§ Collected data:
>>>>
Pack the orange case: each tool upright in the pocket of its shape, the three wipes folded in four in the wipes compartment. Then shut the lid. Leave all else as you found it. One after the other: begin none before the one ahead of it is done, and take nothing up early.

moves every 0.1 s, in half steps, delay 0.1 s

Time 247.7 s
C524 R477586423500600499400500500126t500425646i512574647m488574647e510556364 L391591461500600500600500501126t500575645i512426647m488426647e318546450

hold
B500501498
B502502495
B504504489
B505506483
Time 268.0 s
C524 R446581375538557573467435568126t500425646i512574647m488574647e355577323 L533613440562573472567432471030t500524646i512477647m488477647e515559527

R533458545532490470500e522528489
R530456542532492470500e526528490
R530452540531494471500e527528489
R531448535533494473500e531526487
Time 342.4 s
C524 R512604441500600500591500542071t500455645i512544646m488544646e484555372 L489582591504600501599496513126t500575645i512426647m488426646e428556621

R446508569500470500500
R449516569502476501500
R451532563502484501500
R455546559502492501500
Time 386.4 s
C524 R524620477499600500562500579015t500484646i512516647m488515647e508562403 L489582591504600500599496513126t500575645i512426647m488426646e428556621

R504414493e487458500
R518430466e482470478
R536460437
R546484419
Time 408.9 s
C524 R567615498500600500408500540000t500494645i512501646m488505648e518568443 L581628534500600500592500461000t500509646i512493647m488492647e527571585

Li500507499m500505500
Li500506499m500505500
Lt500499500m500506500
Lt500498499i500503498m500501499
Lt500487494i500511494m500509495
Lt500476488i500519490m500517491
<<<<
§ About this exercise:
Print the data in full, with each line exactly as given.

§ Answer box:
Pack the orange case: each tool upright in the pocket of its shape, the three wipes folded in four in the wipes compartment. Then shut the lid. Leave all else as you found it. One after the other: begin none before the one ahead of it is done, and take nothing up early.

moves every 0.1 s, in half steps, delay 0.1 s

Time 247.7 s
C524 R477586423500600499400500500126t500425646i512574647m488574647e510556364 L391591461500600500600500501126t500575645i512426647m488426647e318546450

hold
B500501498
B502502495
B504504489
B505506483
Time 268.0 s
C524 R446581375538557573467435568126t500425646i512574647m488574647e355577323 L533613440562573472567432471030t500524646i512477647m488477647e515559527

R533458545532490470500e522528489
R530456542532492470500e526528490
R530452540531494471500e527528489
R531448535533494473500e531526487
Time 342.4 s
C524 R512604441500600500591500542071t500455645i512544646m488544646e484555372 L489582591504600501599496513126t500575645i512426647m488426646e428556621

R446508569500470500500
R449516569502476501500
R451532563502484501500
R455546559502492501500
Time 386.4 s
C524 R524620477499600500562500579015t500484646i512516647m488515647e508562403 L489582591504600500599496513126t500575645i512426647m488426646e428556621

R504414493e487458500
R518430466e482470478
R536460437
R546484419
Time 408.9 s
C524 R567615498500600500408500540000t500494645i512501646m488505648e518568443 L581628534500600500592500461000t500509646i512493647m488492647e527571585

Li500507499m500505500
Li500506499m500505500
Lt500499500m500506500
Lt500498499i500503498m500501499
Lt500487494i500511494m500509495
Lt500476488i500519490m500517491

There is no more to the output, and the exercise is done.